Beauty may be in the eye of the beholder, but it’s fair to assume that vulture looks are an acquired taste. The hook-beaked, scrawny-necked and chunky-bodied birds were immediately described as “disgusting” by English biologist Charles Darwin, although his revulsion was also due to the vultures’ diet of dead animals. Yet that same stomach-churning tendency also causes vultures to be indispensable to human ecosystems, since the rotting carcasses contain dangerous diseases that could spread to humans if not ingested by more iron-stomached scavengers.
In fact, a recent study in the journal American Economic Review revealed that the unintentional decimation of India’s vulture population has had tragic consequences for nearby humans. Scientists estimate that their near-disappearance on the subcontinent nearly two decades ago — an unintentional byproduct of human activity — has led to more than half a million excess deaths.

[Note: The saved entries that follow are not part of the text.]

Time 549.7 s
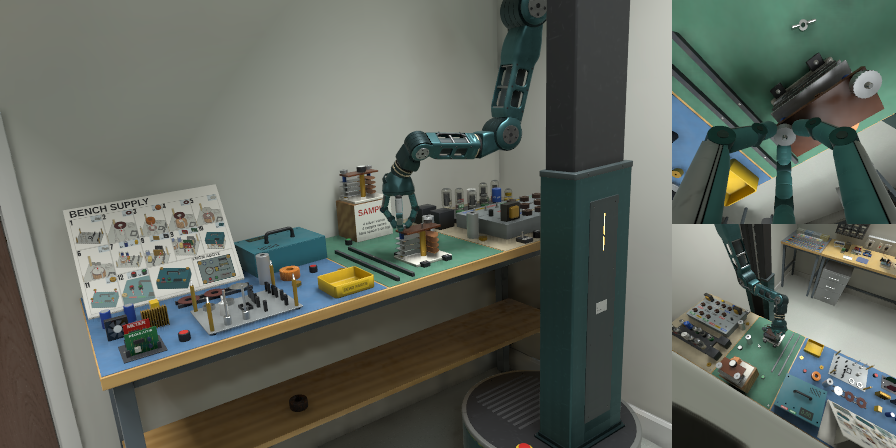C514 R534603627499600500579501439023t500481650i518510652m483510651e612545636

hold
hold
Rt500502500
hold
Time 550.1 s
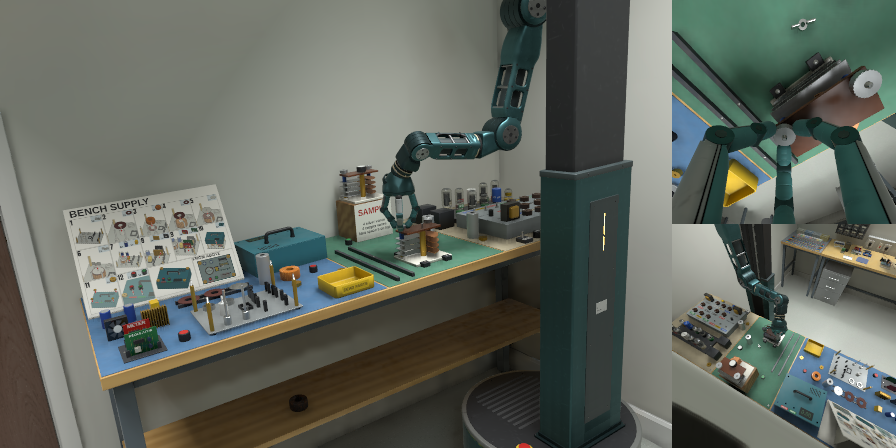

“Our study provides strong evidence that the anecdotal reports of a public health crisis following the collapse of vultures were capturing a true signal: human health deteriorated following the collapse of the vultures,” study lead author Dr. Eyal Frank of the University of Chicago told Salon. “Before our study, there were anecdotal reports and claims, some back-of-the-envelope calculations about the potential magnitude of the effect, but our study uses annual district level data to quantify these impacts, and manages to reject other alternative explanations for the increase in mortality we observe.”

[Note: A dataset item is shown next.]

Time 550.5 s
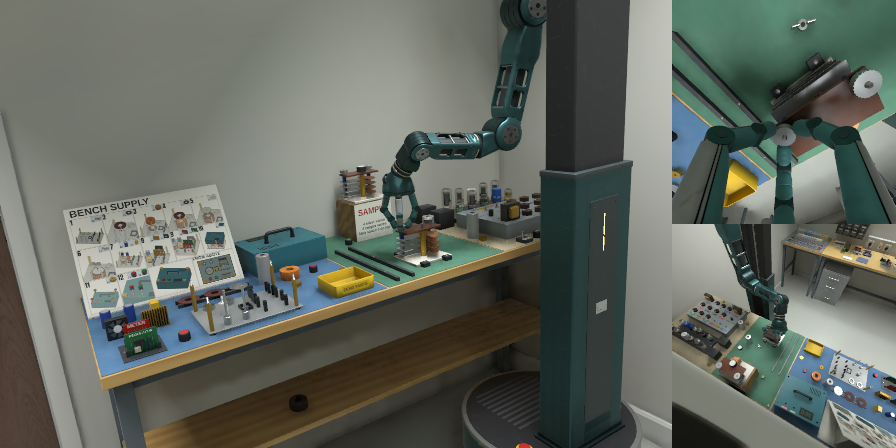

Frank and fellow University of Chicago professor Anant Sudarshan classified “district” as any high or-low-suitability area for affected vulture species, then analyzed the existing data to compare all-cause human mortality rates in those districts over the past two decades. “Before the collapse of vultures, there was no systematic difference in how those two groups were trending,” Frank said. “After vultures collapsed, we observe that the all-cause death rate in the high-vulture-suitability districts diverged from the low-vulture-suitability districts. By 2000, when vulture populations were effectively at their new population levels (less than 5% of their original population levels), we see that the divergence stabilizes.”
The collapse occurred because of indirect actions from the agricultural industry, specifically farmers treated their cattle with an anti-inflammatory medicine, called diclofenac, that proved highly toxic to vultures. Even worse, a generic version had become increasingly popular, meaning that vultures regularly were poisoned by dead animals exposed to the pharmaceutical. The new study found other indicators that this drug’s presence played a role in the current ecological crisis.
“We also report results that demonstrate that water quality deteriorated in the high-vulture-suitability districts, and that at the national level, there was an increase in the sales of rabies vaccines — consistent with the two main mechanisms highlighted by ecologists and public health experts,” Frank said.